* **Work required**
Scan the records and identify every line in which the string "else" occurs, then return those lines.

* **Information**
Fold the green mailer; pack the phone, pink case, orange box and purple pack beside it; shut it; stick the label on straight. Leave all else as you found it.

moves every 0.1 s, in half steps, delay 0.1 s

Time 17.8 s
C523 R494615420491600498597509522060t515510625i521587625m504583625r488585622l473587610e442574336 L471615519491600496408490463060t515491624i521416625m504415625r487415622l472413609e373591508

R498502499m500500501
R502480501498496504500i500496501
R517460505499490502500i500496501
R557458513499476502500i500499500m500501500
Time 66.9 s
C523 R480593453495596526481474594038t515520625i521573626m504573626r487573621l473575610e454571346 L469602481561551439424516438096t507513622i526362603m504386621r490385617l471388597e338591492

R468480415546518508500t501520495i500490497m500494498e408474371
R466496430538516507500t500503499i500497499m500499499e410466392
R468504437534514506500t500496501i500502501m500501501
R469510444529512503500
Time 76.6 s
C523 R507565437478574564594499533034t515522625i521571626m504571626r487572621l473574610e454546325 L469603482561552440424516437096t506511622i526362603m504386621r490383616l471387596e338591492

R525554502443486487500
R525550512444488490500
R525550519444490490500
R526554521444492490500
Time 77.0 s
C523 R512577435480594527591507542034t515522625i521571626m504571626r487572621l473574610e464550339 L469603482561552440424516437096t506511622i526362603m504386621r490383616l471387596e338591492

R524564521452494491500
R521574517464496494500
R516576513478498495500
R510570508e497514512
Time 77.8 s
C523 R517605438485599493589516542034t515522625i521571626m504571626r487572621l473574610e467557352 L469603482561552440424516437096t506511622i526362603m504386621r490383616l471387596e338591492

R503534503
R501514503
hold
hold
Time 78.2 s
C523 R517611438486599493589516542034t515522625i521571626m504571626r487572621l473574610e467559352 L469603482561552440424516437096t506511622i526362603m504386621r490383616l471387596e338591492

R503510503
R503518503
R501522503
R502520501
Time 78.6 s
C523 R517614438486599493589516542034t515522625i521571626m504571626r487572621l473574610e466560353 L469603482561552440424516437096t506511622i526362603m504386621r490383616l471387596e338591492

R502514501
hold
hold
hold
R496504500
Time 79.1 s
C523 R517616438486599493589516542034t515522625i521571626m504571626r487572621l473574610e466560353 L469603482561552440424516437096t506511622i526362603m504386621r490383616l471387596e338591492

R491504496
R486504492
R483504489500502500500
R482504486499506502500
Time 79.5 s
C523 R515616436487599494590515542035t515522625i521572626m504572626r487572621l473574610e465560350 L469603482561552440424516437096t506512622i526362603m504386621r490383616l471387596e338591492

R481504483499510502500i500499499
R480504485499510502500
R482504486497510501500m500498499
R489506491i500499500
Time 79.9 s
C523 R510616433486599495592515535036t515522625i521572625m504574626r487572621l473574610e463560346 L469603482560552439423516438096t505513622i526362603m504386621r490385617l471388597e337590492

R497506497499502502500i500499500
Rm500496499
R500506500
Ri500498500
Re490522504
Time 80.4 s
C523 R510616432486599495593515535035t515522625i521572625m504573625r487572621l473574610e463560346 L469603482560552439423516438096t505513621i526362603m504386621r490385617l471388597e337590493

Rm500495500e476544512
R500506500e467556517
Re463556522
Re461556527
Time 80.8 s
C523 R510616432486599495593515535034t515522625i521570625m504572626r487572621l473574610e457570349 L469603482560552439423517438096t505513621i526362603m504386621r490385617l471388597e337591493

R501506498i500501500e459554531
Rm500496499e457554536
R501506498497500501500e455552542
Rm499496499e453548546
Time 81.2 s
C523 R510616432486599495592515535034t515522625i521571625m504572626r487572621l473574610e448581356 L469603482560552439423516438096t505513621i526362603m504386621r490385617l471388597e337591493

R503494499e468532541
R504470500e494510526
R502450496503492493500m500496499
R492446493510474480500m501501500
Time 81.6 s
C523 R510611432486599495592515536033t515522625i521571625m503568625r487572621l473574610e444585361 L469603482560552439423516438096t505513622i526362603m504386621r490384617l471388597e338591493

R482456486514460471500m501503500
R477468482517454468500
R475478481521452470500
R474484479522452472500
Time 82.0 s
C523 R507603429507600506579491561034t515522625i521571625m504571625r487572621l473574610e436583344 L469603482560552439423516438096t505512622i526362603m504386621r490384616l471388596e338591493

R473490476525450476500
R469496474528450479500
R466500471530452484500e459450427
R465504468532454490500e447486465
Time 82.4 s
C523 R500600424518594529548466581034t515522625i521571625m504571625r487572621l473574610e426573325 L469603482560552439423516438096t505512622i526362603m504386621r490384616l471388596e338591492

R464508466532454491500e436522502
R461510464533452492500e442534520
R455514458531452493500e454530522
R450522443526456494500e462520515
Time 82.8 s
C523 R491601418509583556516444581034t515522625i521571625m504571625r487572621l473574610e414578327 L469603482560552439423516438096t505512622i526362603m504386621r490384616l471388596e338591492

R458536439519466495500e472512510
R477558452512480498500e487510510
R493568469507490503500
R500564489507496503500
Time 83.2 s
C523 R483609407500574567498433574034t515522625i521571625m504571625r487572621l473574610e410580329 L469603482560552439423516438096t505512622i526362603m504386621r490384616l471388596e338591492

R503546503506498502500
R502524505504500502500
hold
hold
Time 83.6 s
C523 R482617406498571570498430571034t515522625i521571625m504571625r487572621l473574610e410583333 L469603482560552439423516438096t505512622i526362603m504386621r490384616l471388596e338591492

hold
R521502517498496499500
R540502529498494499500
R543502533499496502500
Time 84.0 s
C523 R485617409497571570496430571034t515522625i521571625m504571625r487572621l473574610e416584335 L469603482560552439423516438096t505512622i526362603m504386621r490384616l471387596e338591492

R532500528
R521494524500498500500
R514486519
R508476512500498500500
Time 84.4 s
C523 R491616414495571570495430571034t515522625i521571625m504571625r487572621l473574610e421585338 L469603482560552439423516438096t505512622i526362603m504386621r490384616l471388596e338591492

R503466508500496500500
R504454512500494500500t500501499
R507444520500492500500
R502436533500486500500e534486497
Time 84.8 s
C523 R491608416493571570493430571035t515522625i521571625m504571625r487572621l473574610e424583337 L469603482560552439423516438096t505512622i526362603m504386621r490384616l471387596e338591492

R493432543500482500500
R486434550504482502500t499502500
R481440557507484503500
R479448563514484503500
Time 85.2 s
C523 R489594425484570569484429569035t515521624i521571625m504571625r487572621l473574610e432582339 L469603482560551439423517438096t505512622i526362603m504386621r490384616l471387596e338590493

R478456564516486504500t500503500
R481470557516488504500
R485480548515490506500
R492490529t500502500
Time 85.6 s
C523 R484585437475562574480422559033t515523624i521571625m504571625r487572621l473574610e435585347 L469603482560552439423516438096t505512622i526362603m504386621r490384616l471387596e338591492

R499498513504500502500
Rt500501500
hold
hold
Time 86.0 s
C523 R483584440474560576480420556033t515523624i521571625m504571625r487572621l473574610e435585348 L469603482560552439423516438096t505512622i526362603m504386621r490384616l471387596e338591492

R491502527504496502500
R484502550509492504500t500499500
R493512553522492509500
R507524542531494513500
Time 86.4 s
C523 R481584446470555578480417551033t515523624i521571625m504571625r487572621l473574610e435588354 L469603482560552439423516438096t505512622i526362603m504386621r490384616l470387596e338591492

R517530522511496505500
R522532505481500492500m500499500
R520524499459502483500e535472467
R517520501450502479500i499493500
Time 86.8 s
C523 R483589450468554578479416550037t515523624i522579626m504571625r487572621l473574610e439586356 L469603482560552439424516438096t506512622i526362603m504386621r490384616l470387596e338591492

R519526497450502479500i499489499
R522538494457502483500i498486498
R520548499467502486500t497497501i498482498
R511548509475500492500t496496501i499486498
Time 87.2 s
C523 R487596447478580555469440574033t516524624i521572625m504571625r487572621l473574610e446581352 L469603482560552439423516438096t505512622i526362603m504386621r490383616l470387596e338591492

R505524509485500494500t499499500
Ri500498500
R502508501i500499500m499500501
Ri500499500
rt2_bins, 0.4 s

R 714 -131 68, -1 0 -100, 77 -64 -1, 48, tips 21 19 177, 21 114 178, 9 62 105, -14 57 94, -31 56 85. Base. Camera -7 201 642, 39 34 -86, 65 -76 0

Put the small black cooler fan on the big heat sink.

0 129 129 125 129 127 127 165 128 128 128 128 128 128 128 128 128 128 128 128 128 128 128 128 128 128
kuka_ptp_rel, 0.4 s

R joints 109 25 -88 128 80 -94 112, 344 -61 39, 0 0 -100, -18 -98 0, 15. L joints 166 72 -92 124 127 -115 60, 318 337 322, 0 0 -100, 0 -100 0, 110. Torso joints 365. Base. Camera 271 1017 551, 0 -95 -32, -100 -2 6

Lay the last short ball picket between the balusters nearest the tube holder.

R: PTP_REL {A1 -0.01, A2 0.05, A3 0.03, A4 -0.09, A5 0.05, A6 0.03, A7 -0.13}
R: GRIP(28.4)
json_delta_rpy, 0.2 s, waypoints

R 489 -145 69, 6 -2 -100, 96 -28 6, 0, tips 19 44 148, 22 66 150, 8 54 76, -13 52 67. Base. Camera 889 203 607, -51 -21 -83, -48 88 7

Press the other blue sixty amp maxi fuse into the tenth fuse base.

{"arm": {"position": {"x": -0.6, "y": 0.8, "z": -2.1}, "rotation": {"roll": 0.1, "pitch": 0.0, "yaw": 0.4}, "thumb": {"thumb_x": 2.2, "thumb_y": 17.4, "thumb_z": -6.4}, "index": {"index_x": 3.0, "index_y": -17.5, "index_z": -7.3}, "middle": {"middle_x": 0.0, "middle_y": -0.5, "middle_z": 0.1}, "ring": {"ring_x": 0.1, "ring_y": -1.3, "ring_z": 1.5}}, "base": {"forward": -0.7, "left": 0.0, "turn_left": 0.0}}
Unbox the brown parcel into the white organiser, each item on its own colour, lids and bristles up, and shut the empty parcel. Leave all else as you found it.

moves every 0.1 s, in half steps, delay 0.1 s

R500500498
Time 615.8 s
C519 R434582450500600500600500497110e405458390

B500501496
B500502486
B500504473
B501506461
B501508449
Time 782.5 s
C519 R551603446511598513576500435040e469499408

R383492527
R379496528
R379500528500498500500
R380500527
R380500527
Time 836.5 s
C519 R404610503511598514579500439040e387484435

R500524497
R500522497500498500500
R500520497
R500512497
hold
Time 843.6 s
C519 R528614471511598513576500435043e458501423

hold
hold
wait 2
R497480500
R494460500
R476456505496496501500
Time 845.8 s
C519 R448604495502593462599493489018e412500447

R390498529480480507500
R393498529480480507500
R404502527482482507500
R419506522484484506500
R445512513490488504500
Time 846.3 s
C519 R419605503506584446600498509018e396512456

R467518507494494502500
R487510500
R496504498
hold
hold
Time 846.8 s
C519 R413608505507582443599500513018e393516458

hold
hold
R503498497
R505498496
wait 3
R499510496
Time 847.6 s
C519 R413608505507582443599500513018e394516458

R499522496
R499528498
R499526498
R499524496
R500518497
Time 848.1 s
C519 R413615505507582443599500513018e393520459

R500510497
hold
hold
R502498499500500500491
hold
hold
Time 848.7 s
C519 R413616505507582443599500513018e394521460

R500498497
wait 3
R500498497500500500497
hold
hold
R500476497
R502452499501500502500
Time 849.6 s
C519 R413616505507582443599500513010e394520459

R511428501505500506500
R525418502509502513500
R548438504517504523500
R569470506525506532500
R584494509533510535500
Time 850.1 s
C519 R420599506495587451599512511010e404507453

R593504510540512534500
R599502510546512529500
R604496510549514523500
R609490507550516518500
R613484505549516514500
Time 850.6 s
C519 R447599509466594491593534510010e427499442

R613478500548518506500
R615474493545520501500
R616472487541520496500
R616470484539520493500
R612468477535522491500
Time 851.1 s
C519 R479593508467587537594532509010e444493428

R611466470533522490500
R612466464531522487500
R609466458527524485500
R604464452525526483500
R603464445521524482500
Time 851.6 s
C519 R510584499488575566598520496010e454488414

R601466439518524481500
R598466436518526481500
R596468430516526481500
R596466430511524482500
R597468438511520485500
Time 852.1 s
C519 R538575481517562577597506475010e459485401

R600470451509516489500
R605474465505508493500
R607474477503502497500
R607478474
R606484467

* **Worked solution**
Fold the green mailer; pack the phone, pink case, orange box and purple pack beside it; shut it; stick the label on straight. Leave all else as you found it.
Unbox the brown parcel into the white organiser, each item on its own colour, lids and bristles up, and shut the empty parcel. Leave all else as you found it.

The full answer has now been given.